A Tradition Unlike Any Other…

Springtime means warm weather, earlier sunrises, later sunsets, happier moods, and of course… The Masters! One of golf’s greatest tournaments kicks off for a weekend of excitement with Jim Nantz’s warm welcome of “Hello, Friends”. Those interested in golf are usually glued to their televisions all weekend. Because of the pandemic and shut down of the PGA season last year, it’s been two years since the last springtime Masters tournament. Dustin Johnson won in the delayed November edition this past year and yesterday, Hideki Matsuyama donned the green jacket, making history as the first male Japanese player to win a Major Golf tournament.

There’s a famous saying in golf, “Drive for show and putt for dough.” Augusta National, the course where the Masters is played every spring, is no exception. Each year, a select set of individuals, only the best, qualify for the tournament. Every facet of the highest level of the game – accurate driving, shaping mid-range iron shots, chipping it close to the pin and putting on lightning quick greens – is on full display. For those that enjoy the sport, it’s magical to watch and a harbinger of the times they’ll get out on the course over the coming summer months. However, the scores here are generally much higher than other tournaments. Holes are strategically cut into the trees to create confusion from swirling winds, with water in all the right (or depending on how bad you’re playing, the wrong places) and greens where the ball rolls like it’s on glass. The course is constantly adjusted and tweaked to be intentionally difficult and the eventual champion must play better than their competition for all four days – not many get lucky four days in a row. Even one bad hole can make the difference and Matsuyama was masterful for nearly the entire tournament with all of his clubs.

Watching yesterday’s round of golfers can get anyone thinking about how challenging, and frustrating, the game is. I used to play for my High School team and managed to get down to a 3 handicap when I was playing consistently. Those days are long gone, and I am now a student of the market, not the putter. It shows how “professionals” can make their jobs look so easy. I still have my moments on the course – I’m lucky to birdie one hole a round, and I enjoy the fun of those good shots enough to offset the frustration of making double bogey most holes.

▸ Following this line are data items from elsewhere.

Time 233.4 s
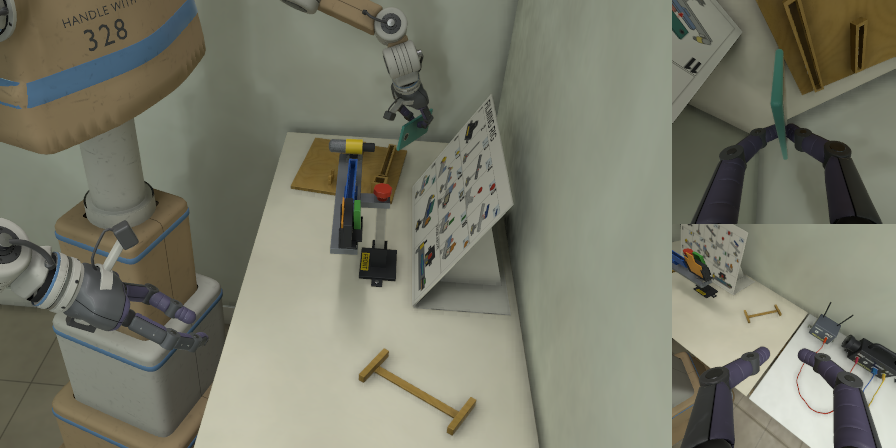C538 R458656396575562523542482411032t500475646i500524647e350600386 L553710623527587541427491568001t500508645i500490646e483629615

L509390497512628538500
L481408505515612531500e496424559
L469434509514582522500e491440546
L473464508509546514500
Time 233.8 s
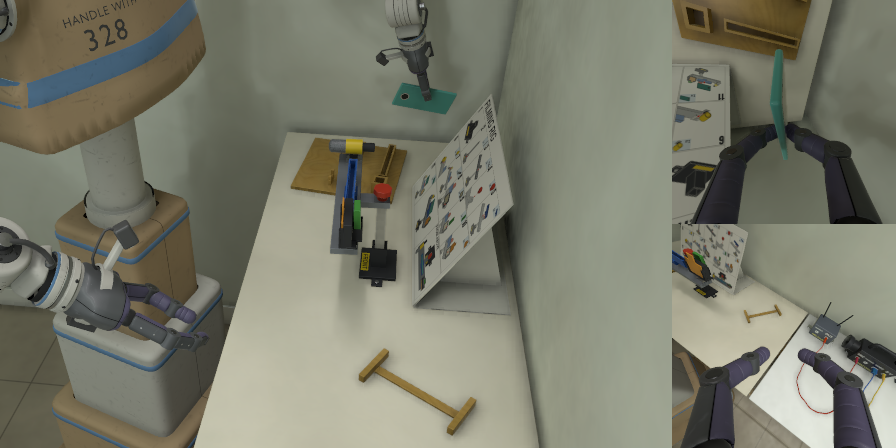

Isn’t this how most investors treat the markets? Remembering the time they picked a winner, and forgetting about their three big losers? 2020 was a perfect example of how it was hard to miss – pick a tech stock and it was bound to appreciate greatly during the pandemic and lockdowns. But now the vaccines are rolling out in full force and technology stocks took a back seat. Many novice investors and “reddit traders” jumped in too late, only to get burned, once again. Maybe it’s the dopamine rush of those once in a decade 10x trades, just like a memory of a hole-in-one, that keeps us trying for more. However, with investments, we’re not talking about a sport here, we’re talking about people’s savings and retirement nest eggs.

It really goes to show how diversification, in investments and golf shots, is clearly better in the long run.